Unlike the previous usage of FindAll in the introduction of Re.compile (), here is the format of the Re.findall (regular expression, target string), preceded by a compiled regular pattern. FindAll (target string), the function of the two formats is equivalent;

Liu, Re.finditer ()

We sometimes encounter situations where the target string is very long (possibly a whole novel), and the target content of our regular expression is very much, if we follow the previous practice using Re.findall () to extract all the results out of a huge list, is a very memory-intensive thing, and Python's memory-saving generator (generator) comes in handy;

Re.finditer (pattern,string,flags=0) takes advantage of this mechanism, which constructs a generator based on the regular expression pattern and the string of target strings, so that we can calculate the value of the corresponding position at the Edge Loop edge in the loop of the generator. That is, from the beginning to the end of each round only save the current position and the current match to the content, to achieve memory saving effect, the following is a simple example:

ImportRetext='Abjijdianbdadjijijiha8hihanihhhiihiaaihidaihihaidhihaidahi'" "construct our iterators" "obj= Re.finditer ('A.', text)" "iterates over obj, returning the contents of the current position and the corresponding start and end positions each time" " forIinchobj:Print(I.group ())Print(I.span ())

Operation Result:

Vii. Re.sub ()

Replace () in a string-like operation, except that fixed content is only rigidly set in replace (), and Re.sub (Pattern,repl,string,count) can be used to achieve flexible match substitution based on regular expressions. pattern specifies the regular expression part, REPL specifies the new content to be replaced, string specifies the target string, count specifies the number of substitutions, and the default is all replaced, in fact, at the end of the previous article we get a clean news report on the use of this method, Here's a simple example:

Import'abjijdianbdadjijijiha8hihanihhhiihiaaihidaihihaidhihaidahi' " " to construct our alternative rules " "  = re.sub ('A. ',' hehe ', ' text ')' print replacement content '   print(obj)

Operation Result:

Viii. Re.split ()

Similar to split () in string processing, re.split () expands the function of regular expressions on the original basis, Re.split (pattern,string,maxsplit), where pattern specifies the regular expression of the delimiter, string specifies the target string, maxsplit specifies the maximum number of splits, and here is a simple example:

Import'abjijdianbdadjijijiha8hihanihhhiihiaaihidaihihaidhihaidahi' " " to construct our segmentation rules " "  = re.split ('i. ' , text) " " Print split content " " Print (obj)

Operation Result:

  

The above is about the RE module commonly used functions, the next will be a real combat to detail the actual business of the network data collection process.

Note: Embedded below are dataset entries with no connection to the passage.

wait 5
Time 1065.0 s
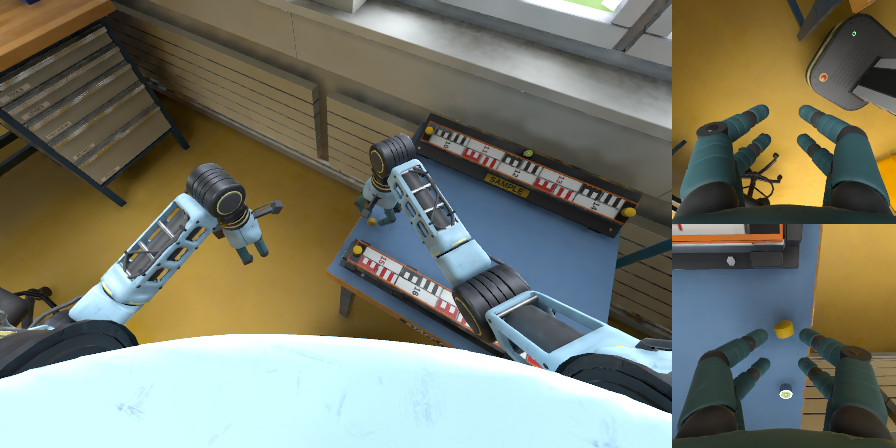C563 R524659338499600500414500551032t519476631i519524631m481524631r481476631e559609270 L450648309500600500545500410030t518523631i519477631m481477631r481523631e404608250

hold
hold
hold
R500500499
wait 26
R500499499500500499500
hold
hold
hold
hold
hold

(Data Science Learning Codex) a detailed introduction to the RE module in Python

Related Article

Contact Us

The content source of this page is from Internet, which doesn't represent Alibaba Cloud's opinion; products and services mentioned on that page don't have any relationship with Alibaba Cloud. If the content of the page makes you feel confusing, please write us an email, we will handle the problem within 5 days after receiving your email.

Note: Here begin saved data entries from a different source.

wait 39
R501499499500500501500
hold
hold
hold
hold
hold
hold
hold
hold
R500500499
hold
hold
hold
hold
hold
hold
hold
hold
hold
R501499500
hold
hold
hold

If you find any instances of plagiarism from the community, please send an email to: info-contact@alibabacloud.com and provide relevant evidence. A staff member will contact you within 5 working days.

A Free Trial That Lets You Build Big!

Start building with 50+ products and up to 12 months usage for Elastic Compute Service

  • Sales Support

    1 on 1 presale consultation

  • After-Sales Support

    24/7 Technical Support 6 Free Tickets per Quarter Faster Response

  • Alibaba Cloud offers highly flexible support services tailored to meet your exact needs.